John Percy Lockhart-Mummery FRCS (14 February 1875 – 24 April 1957), was a British surgeon at St Mark's Hospital, London, who devised a classification of rectal cancer and described familial polyposis which led to the formation of the polyposis registry. He was the author of several books, including Diseases of the Rectum and Colon and their Surgical Treatment (1923), The Origin of Cancer (1934), and After Us, or the World as it Might Be (1936). His work on colorectal surgery earned him the nickname "King Rectum".
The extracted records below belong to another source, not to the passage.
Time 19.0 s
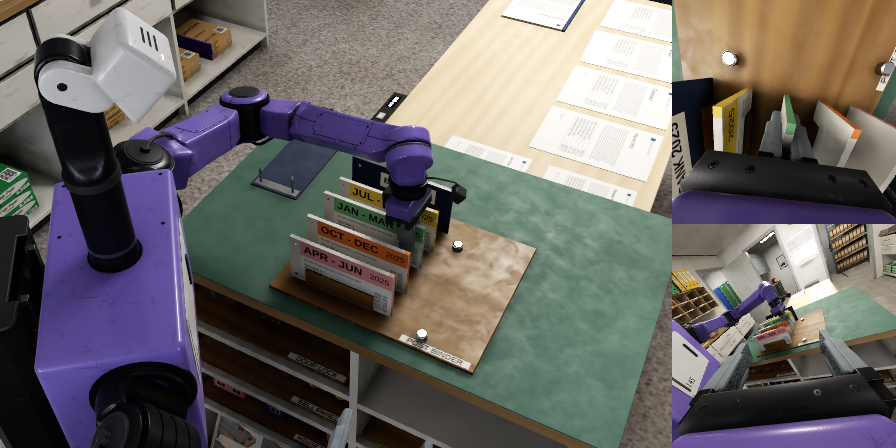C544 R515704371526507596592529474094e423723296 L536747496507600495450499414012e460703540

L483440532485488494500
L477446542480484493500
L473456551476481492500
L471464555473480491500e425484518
Lockhart-Mummery's grandfather, his brother, and his father, John Howard Mummery, were all dental surgeons. While studying at Cambridge he developed sarcoma of his leg, for which Joseph Lister carried out an amputation. He completed his clinical training in 1899 at St George's Hospital, London, and in 1904 was appointed Hunterian Professor at the Royal College of Surgeons. He showed that sigmoidoscopy was safe and effective in looking for diseases of the large bowel. During the First World War he operated at King Edward VII's Hospital Sister Agnes, where he treated mainly gunshot wounds affecting the colon, rectum and anus.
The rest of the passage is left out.